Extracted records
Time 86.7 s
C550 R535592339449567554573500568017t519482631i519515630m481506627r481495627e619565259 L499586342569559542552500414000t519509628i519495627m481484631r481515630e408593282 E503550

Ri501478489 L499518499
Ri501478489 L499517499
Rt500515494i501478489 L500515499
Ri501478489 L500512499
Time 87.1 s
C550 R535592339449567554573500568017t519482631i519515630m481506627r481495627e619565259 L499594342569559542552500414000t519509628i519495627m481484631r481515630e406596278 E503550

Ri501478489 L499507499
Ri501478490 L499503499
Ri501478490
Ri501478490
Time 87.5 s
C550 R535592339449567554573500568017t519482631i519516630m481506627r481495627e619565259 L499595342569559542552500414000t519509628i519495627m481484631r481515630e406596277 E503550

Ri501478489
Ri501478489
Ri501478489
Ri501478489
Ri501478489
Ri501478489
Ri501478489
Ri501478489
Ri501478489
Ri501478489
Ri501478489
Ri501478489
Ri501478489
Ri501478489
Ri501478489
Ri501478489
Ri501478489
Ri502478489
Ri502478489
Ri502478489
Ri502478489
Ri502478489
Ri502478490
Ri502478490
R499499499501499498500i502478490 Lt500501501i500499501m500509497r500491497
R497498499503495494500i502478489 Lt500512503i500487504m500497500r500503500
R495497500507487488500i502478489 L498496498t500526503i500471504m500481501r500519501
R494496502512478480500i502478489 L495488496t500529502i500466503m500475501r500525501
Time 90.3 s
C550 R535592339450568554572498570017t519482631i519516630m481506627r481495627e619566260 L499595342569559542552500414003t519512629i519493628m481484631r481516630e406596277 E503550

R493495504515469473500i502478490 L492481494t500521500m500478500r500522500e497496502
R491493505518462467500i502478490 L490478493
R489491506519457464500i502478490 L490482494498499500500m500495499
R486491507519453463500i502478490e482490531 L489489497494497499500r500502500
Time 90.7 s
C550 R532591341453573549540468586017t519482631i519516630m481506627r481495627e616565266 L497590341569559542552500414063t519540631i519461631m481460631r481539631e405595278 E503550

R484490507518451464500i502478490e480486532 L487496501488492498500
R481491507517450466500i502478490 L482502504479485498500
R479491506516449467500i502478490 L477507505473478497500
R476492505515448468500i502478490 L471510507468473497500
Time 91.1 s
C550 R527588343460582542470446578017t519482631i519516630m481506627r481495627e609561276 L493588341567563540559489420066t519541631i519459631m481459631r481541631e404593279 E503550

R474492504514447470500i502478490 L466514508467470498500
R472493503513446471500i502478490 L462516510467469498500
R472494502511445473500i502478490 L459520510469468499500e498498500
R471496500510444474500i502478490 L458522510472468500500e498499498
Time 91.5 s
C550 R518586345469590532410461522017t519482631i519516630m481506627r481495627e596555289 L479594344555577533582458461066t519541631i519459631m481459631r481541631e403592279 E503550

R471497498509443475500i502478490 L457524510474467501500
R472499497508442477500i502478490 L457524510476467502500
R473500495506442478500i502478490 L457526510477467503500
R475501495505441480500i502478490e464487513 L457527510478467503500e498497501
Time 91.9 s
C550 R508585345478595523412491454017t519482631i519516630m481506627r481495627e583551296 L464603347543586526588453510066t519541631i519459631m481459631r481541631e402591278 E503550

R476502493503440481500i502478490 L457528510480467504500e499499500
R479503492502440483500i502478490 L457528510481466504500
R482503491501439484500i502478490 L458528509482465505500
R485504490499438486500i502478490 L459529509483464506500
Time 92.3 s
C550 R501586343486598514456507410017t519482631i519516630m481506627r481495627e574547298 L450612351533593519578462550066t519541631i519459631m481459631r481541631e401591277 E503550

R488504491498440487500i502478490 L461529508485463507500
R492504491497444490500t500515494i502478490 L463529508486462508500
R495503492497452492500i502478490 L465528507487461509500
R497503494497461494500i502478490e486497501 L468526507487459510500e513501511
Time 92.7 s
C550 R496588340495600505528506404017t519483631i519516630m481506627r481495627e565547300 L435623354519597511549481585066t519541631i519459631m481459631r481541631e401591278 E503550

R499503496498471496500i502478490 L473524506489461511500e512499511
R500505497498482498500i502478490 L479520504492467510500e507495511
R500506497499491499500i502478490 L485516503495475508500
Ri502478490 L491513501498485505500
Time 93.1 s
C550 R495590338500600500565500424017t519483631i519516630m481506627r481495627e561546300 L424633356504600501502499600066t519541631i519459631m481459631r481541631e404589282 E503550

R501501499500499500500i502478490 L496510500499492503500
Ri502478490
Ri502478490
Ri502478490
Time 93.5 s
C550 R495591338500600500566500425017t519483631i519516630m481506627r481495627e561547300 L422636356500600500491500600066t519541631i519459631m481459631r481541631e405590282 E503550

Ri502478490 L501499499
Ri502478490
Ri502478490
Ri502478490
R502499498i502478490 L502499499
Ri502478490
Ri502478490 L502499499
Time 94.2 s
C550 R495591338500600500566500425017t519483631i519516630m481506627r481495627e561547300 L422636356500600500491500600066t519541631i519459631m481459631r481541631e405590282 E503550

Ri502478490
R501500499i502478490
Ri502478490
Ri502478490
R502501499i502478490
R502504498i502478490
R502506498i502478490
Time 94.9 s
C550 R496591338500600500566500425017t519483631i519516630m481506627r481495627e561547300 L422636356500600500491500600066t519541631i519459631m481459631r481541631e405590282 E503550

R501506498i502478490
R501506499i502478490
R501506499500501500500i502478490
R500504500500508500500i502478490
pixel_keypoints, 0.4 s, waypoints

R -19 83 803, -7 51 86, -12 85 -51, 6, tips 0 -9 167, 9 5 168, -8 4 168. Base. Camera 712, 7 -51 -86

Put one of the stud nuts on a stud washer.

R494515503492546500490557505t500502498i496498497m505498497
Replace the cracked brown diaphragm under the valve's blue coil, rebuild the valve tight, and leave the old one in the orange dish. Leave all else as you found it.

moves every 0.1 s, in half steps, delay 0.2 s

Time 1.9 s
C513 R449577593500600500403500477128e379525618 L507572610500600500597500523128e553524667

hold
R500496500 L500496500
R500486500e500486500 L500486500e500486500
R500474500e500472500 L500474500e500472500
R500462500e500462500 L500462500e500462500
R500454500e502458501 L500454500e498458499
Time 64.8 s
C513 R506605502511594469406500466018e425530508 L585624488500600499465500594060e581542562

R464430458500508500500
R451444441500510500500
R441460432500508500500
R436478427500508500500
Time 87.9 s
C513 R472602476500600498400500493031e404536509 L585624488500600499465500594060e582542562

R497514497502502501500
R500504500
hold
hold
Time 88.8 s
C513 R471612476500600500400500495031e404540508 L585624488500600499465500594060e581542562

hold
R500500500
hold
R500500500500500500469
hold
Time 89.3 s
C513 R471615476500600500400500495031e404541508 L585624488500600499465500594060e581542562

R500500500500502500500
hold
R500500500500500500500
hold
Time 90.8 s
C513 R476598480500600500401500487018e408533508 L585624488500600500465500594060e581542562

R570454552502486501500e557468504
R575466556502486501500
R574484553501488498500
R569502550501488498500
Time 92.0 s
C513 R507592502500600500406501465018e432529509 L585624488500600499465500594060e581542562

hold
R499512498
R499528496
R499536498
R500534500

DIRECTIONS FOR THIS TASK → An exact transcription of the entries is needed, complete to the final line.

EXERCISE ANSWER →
Time 86.7 s
C550 R535592339449567554573500568017t519482631i519515630m481506627r481495627e619565259 L499586342569559542552500414000t519509628i519495627m481484631r481515630e408593282 E503550

Ri501478489 L499518499
Ri501478489 L499517499
Rt500515494i501478489 L500515499
Ri501478489 L500512499
Time 87.1 s
C550 R535592339449567554573500568017t519482631i519515630m481506627r481495627e619565259 L499594342569559542552500414000t519509628i519495627m481484631r481515630e406596278 E503550

Ri501478489 L499507499
Ri501478490 L499503499
Ri501478490
Ri501478490
Time 87.5 s
C550 R535592339449567554573500568017t519482631i519516630m481506627r481495627e619565259 L499595342569559542552500414000t519509628i519495627m481484631r481515630e406596277 E503550

Ri501478489
Ri501478489
Ri501478489
Ri501478489
Ri501478489
Ri501478489
Ri501478489
Ri501478489
Ri501478489
Ri501478489
Ri501478489
Ri501478489
Ri501478489
Ri501478489
Ri501478489
Ri501478489
Ri501478489
Ri502478489
Ri502478489
Ri502478489
Ri502478489
Ri502478489
Ri502478490
Ri502478490
R499499499501499498500i502478490 Lt500501501i500499501m500509497r500491497
R497498499503495494500i502478489 Lt500512503i500487504m500497500r500503500
R495497500507487488500i502478489 L498496498t500526503i500471504m500481501r500519501
R494496502512478480500i502478489 L495488496t500529502i500466503m500475501r500525501
Time 90.3 s
C550 R535592339450568554572498570017t519482631i519516630m481506627r481495627e619566260 L499595342569559542552500414003t519512629i519493628m481484631r481516630e406596277 E503550

R493495504515469473500i502478490 L492481494t500521500m500478500r500522500e497496502
R491493505518462467500i502478490 L490478493
R489491506519457464500i502478490 L490482494498499500500m500495499
R486491507519453463500i502478490e482490531 L489489497494497499500r500502500
Time 90.7 s
C550 R532591341453573549540468586017t519482631i519516630m481506627r481495627e616565266 L497590341569559542552500414063t519540631i519461631m481460631r481539631e405595278 E503550

R484490507518451464500i502478490e480486532 L487496501488492498500
R481491507517450466500i502478490 L482502504479485498500
R479491506516449467500i502478490 L477507505473478497500
R476492505515448468500i502478490 L471510507468473497500
Time 91.1 s
C550 R527588343460582542470446578017t519482631i519516630m481506627r481495627e609561276 L493588341567563540559489420066t519541631i519459631m481459631r481541631e404593279 E503550

R474492504514447470500i502478490 L466514508467470498500
R472493503513446471500i502478490 L462516510467469498500
R472494502511445473500i502478490 L459520510469468499500e498498500
R471496500510444474500i502478490 L458522510472468500500e498499498
Time 91.5 s
C550 R518586345469590532410461522017t519482631i519516630m481506627r481495627e596555289 L479594344555577533582458461066t519541631i519459631m481459631r481541631e403592279 E503550

R471497498509443475500i502478490 L457524510474467501500
R472499497508442477500i502478490 L457524510476467502500
R473500495506442478500i502478490 L457526510477467503500
R475501495505441480500i502478490e464487513 L457527510478467503500e498497501
Time 91.9 s
C550 R508585345478595523412491454017t519482631i519516630m481506627r481495627e583551296 L464603347543586526588453510066t519541631i519459631m481459631r481541631e402591278 E503550

R476502493503440481500i502478490 L457528510480467504500e499499500
R479503492502440483500i502478490 L457528510481466504500
R482503491501439484500i502478490 L458528509482465505500
R485504490499438486500i502478490 L459529509483464506500
Time 92.3 s
C550 R501586343486598514456507410017t519482631i519516630m481506627r481495627e574547298 L450612351533593519578462550066t519541631i519459631m481459631r481541631e401591277 E503550

R488504491498440487500i502478490 L461529508485463507500
R492504491497444490500t500515494i502478490 L463529508486462508500
R495503492497452492500i502478490 L465528507487461509500
R497503494497461494500i502478490e486497501 L468526507487459510500e513501511
Time 92.7 s
C550 R496588340495600505528506404017t519483631i519516630m481506627r481495627e565547300 L435623354519597511549481585066t519541631i519459631m481459631r481541631e401591278 E503550

R499503496498471496500i502478490 L473524506489461511500e512499511
R500505497498482498500i502478490 L479520504492467510500e507495511
R500506497499491499500i502478490 L485516503495475508500
Ri502478490 L491513501498485505500
Time 93.1 s
C550 R495590338500600500565500424017t519483631i519516630m481506627r481495627e561546300 L424633356504600501502499600066t519541631i519459631m481459631r481541631e404589282 E503550

R501501499500499500500i502478490 L496510500499492503500
Ri502478490
Ri502478490
Ri502478490
Time 93.5 s
C550 R495591338500600500566500425017t519483631i519516630m481506627r481495627e561547300 L422636356500600500491500600066t519541631i519459631m481459631r481541631e405590282 E503550

Ri502478490 L501499499
Ri502478490
Ri502478490
Ri502478490
R502499498i502478490 L502499499
Ri502478490
Ri502478490 L502499499
Time 94.2 s
C550 R495591338500600500566500425017t519483631i519516630m481506627r481495627e561547300 L422636356500600500491500600066t519541631i519459631m481459631r481541631e405590282 E503550

Ri502478490
R501500499i502478490
Ri502478490
Ri502478490
R502501499i502478490
R502504498i502478490
R502506498i502478490
Time 94.9 s
C550 R496591338500600500566500425017t519483631i519516630m481506627r481495627e561547300 L422636356500600500491500600066t519541631i519459631m481459631r481541631e405590282 E503550

R501506498i502478490
R501506499i502478490
R501506499500501500500i502478490
R500504500500508500500i502478490
pixel_keypoints, 0.4 s, waypoints

R -19 83 803, -7 51 86, -12 85 -51, 6, tips 0 -9 167, 9 5 168, -8 4 168. Base. Camera 712, 7 -51 -86

Put one of the stud nuts on a stud washer.

R494515503492546500490557505t500502498i496498497m505498497
Replace the cracked brown diaphragm under the valve's blue coil, rebuild the valve tight, and leave the old one in the orange dish. Leave all else as you found it.

moves every 0.1 s, in half steps, delay 0.2 s

Time 1.9 s
C513 R449577593500600500403500477128e379525618 L507572610500600500597500523128e553524667

hold
R500496500 L500496500
R500486500e500486500 L500486500e500486500
R500474500e500472500 L500474500e500472500
R500462500e500462500 L500462500e500462500
R500454500e502458501 L500454500e498458499
Time 64.8 s
C513 R506605502511594469406500466018e425530508 L585624488500600499465500594060e581542562

R464430458500508500500
R451444441500510500500
R441460432500508500500
R436478427500508500500
Time 87.9 s
C513 R472602476500600498400500493031e404536509 L585624488500600499465500594060e582542562

R497514497502502501500
R500504500
hold
hold
Time 88.8 s
C513 R471612476500600500400500495031e404540508 L585624488500600499465500594060e581542562

hold
R500500500
hold
R500500500500500500469
hold
Time 89.3 s
C513 R471615476500600500400500495031e404541508 L585624488500600499465500594060e581542562

R500500500500502500500
hold
R500500500500500500500
hold
Time 90.8 s
C513 R476598480500600500401500487018e408533508 L585624488500600500465500594060e581542562

R570454552502486501500e557468504
R575466556502486501500
R574484553501488498500
R569502550501488498500
Time 92.0 s
C513 R507592502500600500406501465018e432529509 L585624488500600499465500594060e581542562

hold
R499512498
R499528496
R499536498
R500534500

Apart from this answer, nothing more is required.